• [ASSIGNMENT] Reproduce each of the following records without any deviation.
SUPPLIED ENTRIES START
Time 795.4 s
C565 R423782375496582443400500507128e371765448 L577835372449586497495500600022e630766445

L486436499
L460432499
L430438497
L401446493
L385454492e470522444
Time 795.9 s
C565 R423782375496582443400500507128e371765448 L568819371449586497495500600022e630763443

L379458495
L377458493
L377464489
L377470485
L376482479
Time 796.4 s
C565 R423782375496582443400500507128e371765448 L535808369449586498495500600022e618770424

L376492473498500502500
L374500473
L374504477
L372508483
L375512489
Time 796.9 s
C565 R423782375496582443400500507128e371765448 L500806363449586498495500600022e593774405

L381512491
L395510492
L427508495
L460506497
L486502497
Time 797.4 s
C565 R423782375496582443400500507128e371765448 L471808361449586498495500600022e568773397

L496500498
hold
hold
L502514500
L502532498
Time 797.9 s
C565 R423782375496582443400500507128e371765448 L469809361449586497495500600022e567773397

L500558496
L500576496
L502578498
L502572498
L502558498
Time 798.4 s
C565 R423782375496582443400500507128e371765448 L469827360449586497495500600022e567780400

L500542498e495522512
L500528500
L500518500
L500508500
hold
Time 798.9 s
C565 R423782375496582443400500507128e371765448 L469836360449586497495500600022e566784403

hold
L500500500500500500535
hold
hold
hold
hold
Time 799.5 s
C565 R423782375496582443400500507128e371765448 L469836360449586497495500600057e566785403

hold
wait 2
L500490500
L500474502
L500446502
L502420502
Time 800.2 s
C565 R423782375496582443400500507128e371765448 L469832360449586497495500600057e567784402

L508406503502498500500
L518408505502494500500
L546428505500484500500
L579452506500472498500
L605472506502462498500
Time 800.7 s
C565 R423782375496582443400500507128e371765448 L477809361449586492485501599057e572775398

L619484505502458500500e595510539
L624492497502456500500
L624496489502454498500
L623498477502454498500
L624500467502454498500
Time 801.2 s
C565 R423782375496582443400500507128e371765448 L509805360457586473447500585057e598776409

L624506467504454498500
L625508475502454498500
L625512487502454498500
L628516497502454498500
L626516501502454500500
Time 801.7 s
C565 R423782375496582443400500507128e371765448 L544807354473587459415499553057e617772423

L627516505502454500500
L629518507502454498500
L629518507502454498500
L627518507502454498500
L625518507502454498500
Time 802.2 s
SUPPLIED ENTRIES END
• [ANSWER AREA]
Time 795.4 s
C565 R423782375496582443400500507128e371765448 L577835372449586497495500600022e630766445

L486436499
L460432499
L430438497
L401446493
L385454492e470522444
Time 795.9 s
C565 R423782375496582443400500507128e371765448 L568819371449586497495500600022e630763443

L379458495
L377458493
L377464489
L377470485
L376482479
Time 796.4 s
C565 R423782375496582443400500507128e371765448 L535808369449586498495500600022e618770424

L376492473498500502500
L374500473
L374504477
L372508483
L375512489
Time 796.9 s
C565 R423782375496582443400500507128e371765448 L500806363449586498495500600022e593774405

L381512491
L395510492
L427508495
L460506497
L486502497
Time 797.4 s
C565 R423782375496582443400500507128e371765448 L471808361449586498495500600022e568773397

L496500498
hold
hold
L502514500
L502532498
Time 797.9 s
C565 R423782375496582443400500507128e371765448 L469809361449586497495500600022e567773397

L500558496
L500576496
L502578498
L502572498
L502558498
Time 798.4 s
C565 R423782375496582443400500507128e371765448 L469827360449586497495500600022e567780400

L500542498e495522512
L500528500
L500518500
L500508500
hold
Time 798.9 s
C565 R423782375496582443400500507128e371765448 L469836360449586497495500600022e566784403

hold
L500500500500500500535
hold
hold
hold
hold
Time 799.5 s
C565 R423782375496582443400500507128e371765448 L469836360449586497495500600057e566785403

hold
wait 2
L500490500
L500474502
L500446502
L502420502
Time 800.2 s
C565 R423782375496582443400500507128e371765448 L469832360449586497495500600057e567784402

L508406503502498500500
L518408505502494500500
L546428505500484500500
L579452506500472498500
L605472506502462498500
Time 800.7 s
C565 R423782375496582443400500507128e371765448 L477809361449586492485501599057e572775398

L619484505502458500500e595510539
L624492497502456500500
L624496489502454498500
L623498477502454498500
L624500467502454498500
Time 801.2 s
C565 R423782375496582443400500507128e371765448 L509805360457586473447500585057e598776409

L624506467504454498500
L625508475502454498500
L625512487502454498500
L628516497502454498500
L626516501502454500500
Time 801.7 s
C565 R423782375496582443400500507128e371765448 L544807354473587459415499553057e617772423

L627516505502454500500
L629518507502454498500
L629518507502454498500
L627518507502454498500
L625518507502454498500
Time 802.2 s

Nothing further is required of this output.